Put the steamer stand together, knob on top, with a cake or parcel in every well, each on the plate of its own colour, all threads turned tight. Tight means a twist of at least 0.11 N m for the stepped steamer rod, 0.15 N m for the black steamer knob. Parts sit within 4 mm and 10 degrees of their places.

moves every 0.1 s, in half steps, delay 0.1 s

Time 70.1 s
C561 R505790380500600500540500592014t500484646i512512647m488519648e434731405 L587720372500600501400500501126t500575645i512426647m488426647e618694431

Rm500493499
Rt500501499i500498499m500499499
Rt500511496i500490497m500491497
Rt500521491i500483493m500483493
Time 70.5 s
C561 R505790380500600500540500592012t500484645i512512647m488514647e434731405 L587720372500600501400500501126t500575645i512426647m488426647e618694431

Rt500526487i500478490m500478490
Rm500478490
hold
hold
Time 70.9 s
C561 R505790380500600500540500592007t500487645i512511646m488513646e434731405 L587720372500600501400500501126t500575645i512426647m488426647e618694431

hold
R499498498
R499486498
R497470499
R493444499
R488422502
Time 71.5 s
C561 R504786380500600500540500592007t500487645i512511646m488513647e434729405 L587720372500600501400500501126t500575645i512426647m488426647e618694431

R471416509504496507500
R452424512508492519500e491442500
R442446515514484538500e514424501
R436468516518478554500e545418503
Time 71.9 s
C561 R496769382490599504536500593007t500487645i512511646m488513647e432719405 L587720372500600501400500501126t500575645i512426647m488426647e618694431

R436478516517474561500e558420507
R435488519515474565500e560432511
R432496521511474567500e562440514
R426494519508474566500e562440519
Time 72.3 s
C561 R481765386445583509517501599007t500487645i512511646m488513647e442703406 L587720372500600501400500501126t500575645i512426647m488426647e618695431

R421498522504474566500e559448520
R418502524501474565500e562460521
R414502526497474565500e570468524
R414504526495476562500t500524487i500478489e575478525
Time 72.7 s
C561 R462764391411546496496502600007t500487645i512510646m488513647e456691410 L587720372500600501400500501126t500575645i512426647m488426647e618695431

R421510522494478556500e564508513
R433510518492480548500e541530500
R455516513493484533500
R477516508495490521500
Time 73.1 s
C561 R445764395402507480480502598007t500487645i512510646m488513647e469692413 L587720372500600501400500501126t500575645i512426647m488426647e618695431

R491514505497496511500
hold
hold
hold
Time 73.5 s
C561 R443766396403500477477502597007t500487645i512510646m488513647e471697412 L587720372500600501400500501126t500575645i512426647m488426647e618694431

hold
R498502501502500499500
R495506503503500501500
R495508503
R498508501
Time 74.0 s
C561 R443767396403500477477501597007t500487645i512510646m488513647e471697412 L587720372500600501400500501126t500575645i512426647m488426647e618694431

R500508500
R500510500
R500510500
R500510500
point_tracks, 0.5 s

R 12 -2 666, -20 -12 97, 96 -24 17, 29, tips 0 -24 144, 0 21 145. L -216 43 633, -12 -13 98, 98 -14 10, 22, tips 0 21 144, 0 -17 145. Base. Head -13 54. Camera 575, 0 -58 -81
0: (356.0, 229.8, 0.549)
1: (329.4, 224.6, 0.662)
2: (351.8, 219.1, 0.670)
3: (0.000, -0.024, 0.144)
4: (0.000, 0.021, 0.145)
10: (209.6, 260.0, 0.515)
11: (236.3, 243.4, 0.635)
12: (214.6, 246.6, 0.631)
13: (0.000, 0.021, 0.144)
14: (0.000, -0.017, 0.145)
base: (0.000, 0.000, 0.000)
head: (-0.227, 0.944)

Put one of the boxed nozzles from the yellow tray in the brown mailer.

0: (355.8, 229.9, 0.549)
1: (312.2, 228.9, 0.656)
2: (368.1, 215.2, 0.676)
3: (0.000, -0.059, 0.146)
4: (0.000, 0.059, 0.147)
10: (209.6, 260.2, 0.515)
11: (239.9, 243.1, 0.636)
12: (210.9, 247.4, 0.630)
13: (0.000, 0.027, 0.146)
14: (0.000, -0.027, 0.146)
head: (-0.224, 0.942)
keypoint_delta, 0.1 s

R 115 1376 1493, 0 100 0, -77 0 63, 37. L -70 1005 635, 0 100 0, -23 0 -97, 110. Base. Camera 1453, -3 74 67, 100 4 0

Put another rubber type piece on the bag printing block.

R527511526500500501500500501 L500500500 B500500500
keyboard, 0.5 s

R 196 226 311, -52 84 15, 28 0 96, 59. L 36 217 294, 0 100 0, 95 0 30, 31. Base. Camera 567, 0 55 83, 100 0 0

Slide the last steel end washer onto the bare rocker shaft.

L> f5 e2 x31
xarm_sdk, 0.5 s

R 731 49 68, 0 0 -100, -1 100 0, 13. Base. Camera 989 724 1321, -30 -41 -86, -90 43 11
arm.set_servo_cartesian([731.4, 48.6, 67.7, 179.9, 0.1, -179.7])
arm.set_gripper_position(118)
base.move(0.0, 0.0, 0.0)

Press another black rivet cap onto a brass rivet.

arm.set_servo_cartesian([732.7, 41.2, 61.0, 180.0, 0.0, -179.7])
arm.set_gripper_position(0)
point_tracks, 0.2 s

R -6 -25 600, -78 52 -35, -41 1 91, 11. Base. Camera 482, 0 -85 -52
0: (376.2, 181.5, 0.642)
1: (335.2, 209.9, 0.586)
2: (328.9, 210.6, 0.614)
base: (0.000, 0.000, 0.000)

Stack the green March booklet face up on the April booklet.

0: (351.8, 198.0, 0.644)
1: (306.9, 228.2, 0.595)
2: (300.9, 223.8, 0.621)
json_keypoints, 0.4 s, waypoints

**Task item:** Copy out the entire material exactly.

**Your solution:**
Put the steamer stand together, knob on top, with a cake or parcel in every well, each on the plate of its own colour, all threads turned tight. Tight means a twist of at least 0.11 N m for the stepped steamer rod, 0.15 N m for the black steamer knob. Parts sit within 4 mm and 10 degrees of their places.

moves every 0.1 s, in half steps, delay 0.1 s

Time 70.1 s
C561 R505790380500600500540500592014t500484646i512512647m488519648e434731405 L587720372500600501400500501126t500575645i512426647m488426647e618694431

Rm500493499
Rt500501499i500498499m500499499
Rt500511496i500490497m500491497
Rt500521491i500483493m500483493
Time 70.5 s
C561 R505790380500600500540500592012t500484645i512512647m488514647e434731405 L587720372500600501400500501126t500575645i512426647m488426647e618694431

Rt500526487i500478490m500478490
Rm500478490
hold
hold
Time 70.9 s
C561 R505790380500600500540500592007t500487645i512511646m488513646e434731405 L587720372500600501400500501126t500575645i512426647m488426647e618694431

hold
R499498498
R499486498
R497470499
R493444499
R488422502
Time 71.5 s
C561 R504786380500600500540500592007t500487645i512511646m488513647e434729405 L587720372500600501400500501126t500575645i512426647m488426647e618694431

R471416509504496507500
R452424512508492519500e491442500
R442446515514484538500e514424501
R436468516518478554500e545418503
Time 71.9 s
C561 R496769382490599504536500593007t500487645i512511646m488513647e432719405 L587720372500600501400500501126t500575645i512426647m488426647e618694431

R436478516517474561500e558420507
R435488519515474565500e560432511
R432496521511474567500e562440514
R426494519508474566500e562440519
Time 72.3 s
C561 R481765386445583509517501599007t500487645i512511646m488513647e442703406 L587720372500600501400500501126t500575645i512426647m488426647e618695431

R421498522504474566500e559448520
R418502524501474565500e562460521
R414502526497474565500e570468524
R414504526495476562500t500524487i500478489e575478525
Time 72.7 s
C561 R462764391411546496496502600007t500487645i512510646m488513647e456691410 L587720372500600501400500501126t500575645i512426647m488426647e618695431

R421510522494478556500e564508513
R433510518492480548500e541530500
R455516513493484533500
R477516508495490521500
Time 73.1 s
C561 R445764395402507480480502598007t500487645i512510646m488513647e469692413 L587720372500600501400500501126t500575645i512426647m488426647e618695431

R491514505497496511500
hold
hold
hold
Time 73.5 s
C561 R443766396403500477477502597007t500487645i512510646m488513647e471697412 L587720372500600501400500501126t500575645i512426647m488426647e618694431

hold
R498502501502500499500
R495506503503500501500
R495508503
R498508501
Time 74.0 s
C561 R443767396403500477477501597007t500487645i512510646m488513647e471697412 L587720372500600501400500501126t500575645i512426647m488426647e618694431

R500508500
R500510500
R500510500
R500510500
point_tracks, 0.5 s

R 12 -2 666, -20 -12 97, 96 -24 17, 29, tips 0 -24 144, 0 21 145. L -216 43 633, -12 -13 98, 98 -14 10, 22, tips 0 21 144, 0 -17 145. Base. Head -13 54. Camera 575, 0 -58 -81
0: (356.0, 229.8, 0.549)
1: (329.4, 224.6, 0.662)
2: (351.8, 219.1, 0.670)
3: (0.000, -0.024, 0.144)
4: (0.000, 0.021, 0.145)
10: (209.6, 260.0, 0.515)
11: (236.3, 243.4, 0.635)
12: (214.6, 246.6, 0.631)
13: (0.000, 0.021, 0.144)
14: (0.000, -0.017, 0.145)
base: (0.000, 0.000, 0.000)
head: (-0.227, 0.944)

Put one of the boxed nozzles from the yellow tray in the brown mailer.

0: (355.8, 229.9, 0.549)
1: (312.2, 228.9, 0.656)
2: (368.1, 215.2, 0.676)
3: (0.000, -0.059, 0.146)
4: (0.000, 0.059, 0.147)
10: (209.6, 260.2, 0.515)
11: (239.9, 243.1, 0.636)
12: (210.9, 247.4, 0.630)
13: (0.000, 0.027, 0.146)
14: (0.000, -0.027, 0.146)
head: (-0.224, 0.942)
keypoint_delta, 0.1 s

R 115 1376 1493, 0 100 0, -77 0 63, 37. L -70 1005 635, 0 100 0, -23 0 -97, 110. Base. Camera 1453, -3 74 67, 100 4 0

Put another rubber type piece on the bag printing block.

R527511526500500501500500501 L500500500 B500500500
keyboard, 0.5 s

R 196 226 311, -52 84 15, 28 0 96, 59. L 36 217 294, 0 100 0, 95 0 30, 31. Base. Camera 567, 0 55 83, 100 0 0

Slide the last steel end washer onto the bare rocker shaft.

L> f5 e2 x31
xarm_sdk, 0.5 s

R 731 49 68, 0 0 -100, -1 100 0, 13. Base. Camera 989 724 1321, -30 -41 -86, -90 43 11
arm.set_servo_cartesian([731.4, 48.6, 67.7, 179.9, 0.1, -179.7])
arm.set_gripper_position(118)
base.move(0.0, 0.0, 0.0)

Press another black rivet cap onto a brass rivet.

arm.set_servo_cartesian([732.7, 41.2, 61.0, 180.0, 0.0, -179.7])
arm.set_gripper_position(0)
point_tracks, 0.2 s

R -6 -25 600, -78 52 -35, -41 1 91, 11. Base. Camera 482, 0 -85 -52
0: (376.2, 181.5, 0.642)
1: (335.2, 209.9, 0.586)
2: (328.9, 210.6, 0.614)
base: (0.000, 0.000, 0.000)

Stack the green March booklet face up on the April booklet.

0: (351.8, 198.0, 0.644)
1: (306.9, 228.2, 0.595)
2: (300.9, 223.8, 0.621)
json_keypoints, 0.4 s, waypoints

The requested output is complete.